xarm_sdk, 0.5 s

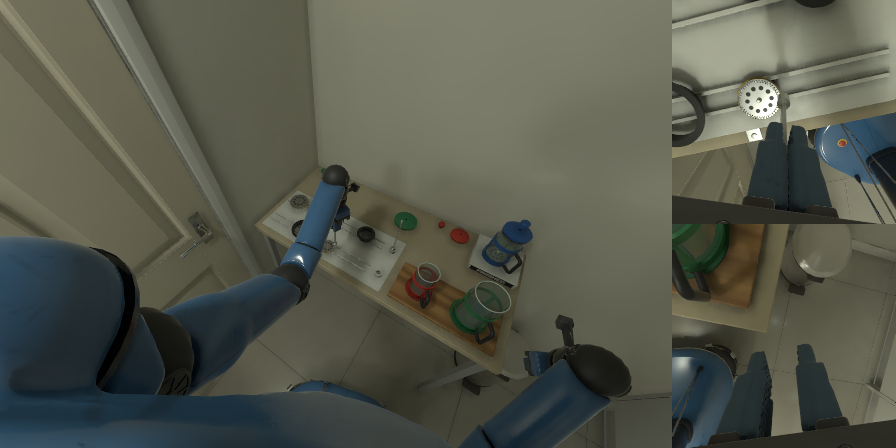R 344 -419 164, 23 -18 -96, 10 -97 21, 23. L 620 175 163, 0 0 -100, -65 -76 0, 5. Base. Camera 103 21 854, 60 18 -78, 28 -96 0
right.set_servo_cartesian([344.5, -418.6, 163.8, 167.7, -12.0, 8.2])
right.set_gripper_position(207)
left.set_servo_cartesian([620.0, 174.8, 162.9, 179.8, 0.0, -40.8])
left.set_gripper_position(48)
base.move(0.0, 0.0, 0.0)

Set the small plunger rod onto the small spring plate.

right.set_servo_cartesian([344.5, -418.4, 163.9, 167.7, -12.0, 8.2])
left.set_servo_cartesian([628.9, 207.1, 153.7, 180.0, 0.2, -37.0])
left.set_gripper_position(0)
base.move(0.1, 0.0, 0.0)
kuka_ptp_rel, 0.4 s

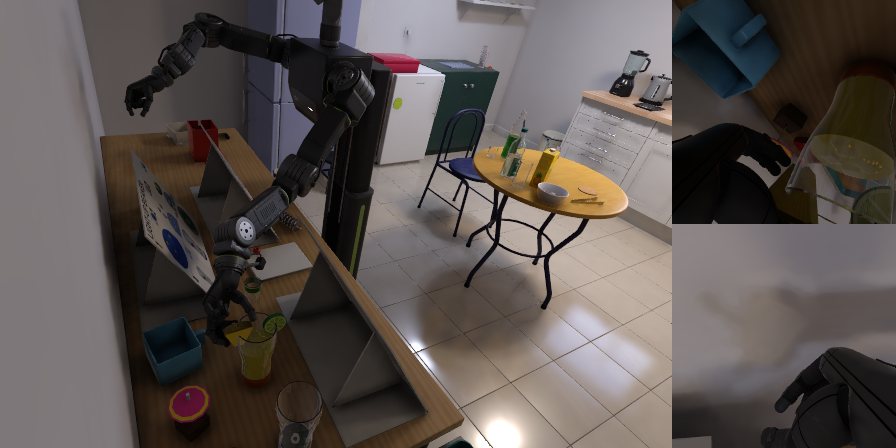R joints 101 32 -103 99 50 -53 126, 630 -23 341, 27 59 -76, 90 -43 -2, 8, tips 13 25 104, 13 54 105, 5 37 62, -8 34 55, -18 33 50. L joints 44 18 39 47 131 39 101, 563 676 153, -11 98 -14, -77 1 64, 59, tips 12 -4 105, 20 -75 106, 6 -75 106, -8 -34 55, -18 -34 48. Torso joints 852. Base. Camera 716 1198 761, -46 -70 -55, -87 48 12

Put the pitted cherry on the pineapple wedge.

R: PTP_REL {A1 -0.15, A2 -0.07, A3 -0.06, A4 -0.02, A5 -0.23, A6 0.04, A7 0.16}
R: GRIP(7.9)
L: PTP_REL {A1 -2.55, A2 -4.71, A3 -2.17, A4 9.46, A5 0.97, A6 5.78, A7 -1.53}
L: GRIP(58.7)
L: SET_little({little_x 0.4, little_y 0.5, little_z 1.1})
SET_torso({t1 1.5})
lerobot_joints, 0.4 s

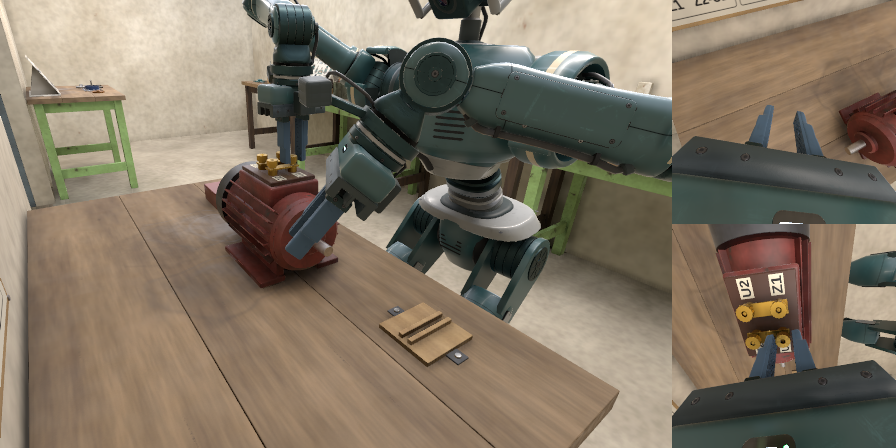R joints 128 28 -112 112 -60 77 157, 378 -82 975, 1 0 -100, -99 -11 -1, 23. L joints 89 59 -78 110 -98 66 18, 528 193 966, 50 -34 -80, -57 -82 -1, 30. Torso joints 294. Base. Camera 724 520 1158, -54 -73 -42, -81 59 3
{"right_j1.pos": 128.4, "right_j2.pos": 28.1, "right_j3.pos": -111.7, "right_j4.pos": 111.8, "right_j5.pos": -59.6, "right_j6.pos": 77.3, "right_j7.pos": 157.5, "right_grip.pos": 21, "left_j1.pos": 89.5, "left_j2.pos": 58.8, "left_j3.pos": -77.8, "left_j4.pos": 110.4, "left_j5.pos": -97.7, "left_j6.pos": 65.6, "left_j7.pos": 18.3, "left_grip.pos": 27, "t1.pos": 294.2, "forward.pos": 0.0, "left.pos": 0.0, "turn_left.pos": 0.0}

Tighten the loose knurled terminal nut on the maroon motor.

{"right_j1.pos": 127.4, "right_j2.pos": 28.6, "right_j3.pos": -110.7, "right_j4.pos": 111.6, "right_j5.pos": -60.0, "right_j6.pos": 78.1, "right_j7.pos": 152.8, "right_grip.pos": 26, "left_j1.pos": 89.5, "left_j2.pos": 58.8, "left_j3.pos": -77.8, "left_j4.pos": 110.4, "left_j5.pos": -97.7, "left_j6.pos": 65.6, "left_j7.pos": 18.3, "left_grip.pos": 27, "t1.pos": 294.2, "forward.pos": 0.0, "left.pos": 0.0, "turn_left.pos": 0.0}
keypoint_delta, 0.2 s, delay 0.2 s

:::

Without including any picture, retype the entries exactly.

xarm_sdk, 0.5 s

R 344 -419 164, 23 -18 -96, 10 -97 21, 23. L 620 175 163, 0 0 -100, -65 -76 0, 5. Base. Camera 103 21 854, 60 18 -78, 28 -96 0
right.set_servo_cartesian([344.5, -418.6, 163.8, 167.7, -12.0, 8.2])
right.set_gripper_position(207)
left.set_servo_cartesian([620.0, 174.8, 162.9, 179.8, 0.0, -40.8])
left.set_gripper_position(48)
base.move(0.0, 0.0, 0.0)

Set the small plunger rod onto the small spring plate.

right.set_servo_cartesian([344.5, -418.4, 163.9, 167.7, -12.0, 8.2])
left.set_servo_cartesian([628.9, 207.1, 153.7, 180.0, 0.2, -37.0])
left.set_gripper_position(0)
base.move(0.1, 0.0, 0.0)
kuka_ptp_rel, 0.4 s

R joints 101 32 -103 99 50 -53 126, 630 -23 341, 27 59 -76, 90 -43 -2, 8, tips 13 25 104, 13 54 105, 5 37 62, -8 34 55, -18 33 50. L joints 44 18 39 47 131 39 101, 563 676 153, -11 98 -14, -77 1 64, 59, tips 12 -4 105, 20 -75 106, 6 -75 106, -8 -34 55, -18 -34 48. Torso joints 852. Base. Camera 716 1198 761, -46 -70 -55, -87 48 12

Put the pitted cherry on the pineapple wedge.

R: PTP_REL {A1 -0.15, A2 -0.07, A3 -0.06, A4 -0.02, A5 -0.23, A6 0.04, A7 0.16}
R: GRIP(7.9)
L: PTP_REL {A1 -2.55, A2 -4.71, A3 -2.17, A4 9.46, A5 0.97, A6 5.78, A7 -1.53}
L: GRIP(58.7)
L: SET_little({little_x 0.4, little_y 0.5, little_z 1.1})
SET_torso({t1 1.5})
lerobot_joints, 0.4 s

R joints 128 28 -112 112 -60 77 157, 378 -82 975, 1 0 -100, -99 -11 -1, 23. L joints 89 59 -78 110 -98 66 18, 528 193 966, 50 -34 -80, -57 -82 -1, 30. Torso joints 294. Base. Camera 724 520 1158, -54 -73 -42, -81 59 3
{"right_j1.pos": 128.4, "right_j2.pos": 28.1, "right_j3.pos": -111.7, "right_j4.pos": 111.8, "right_j5.pos": -59.6, "right_j6.pos": 77.3, "right_j7.pos": 157.5, "right_grip.pos": 21, "left_j1.pos": 89.5, "left_j2.pos": 58.8, "left_j3.pos": -77.8, "left_j4.pos": 110.4, "left_j5.pos": -97.7, "left_j6.pos": 65.6, "left_j7.pos": 18.3, "left_grip.pos": 27, "t1.pos": 294.2, "forward.pos": 0.0, "left.pos": 0.0, "turn_left.pos": 0.0}

Tighten the loose knurled terminal nut on the maroon motor.

{"right_j1.pos": 127.4, "right_j2.pos": 28.6, "right_j3.pos": -110.7, "right_j4.pos": 111.6, "right_j5.pos": -60.0, "right_j6.pos": 78.1, "right_j7.pos": 152.8, "right_grip.pos": 26, "left_j1.pos": 89.5, "left_j2.pos": 58.8, "left_j3.pos": -77.8, "left_j4.pos": 110.4, "left_j5.pos": -97.7, "left_j6.pos": 65.6, "left_j7.pos": 18.3, "left_grip.pos": 27, "t1.pos": 294.2, "forward.pos": 0.0, "left.pos": 0.0, "turn_left.pos": 0.0}
keypoint_delta, 0.2 s, delay 0.2 s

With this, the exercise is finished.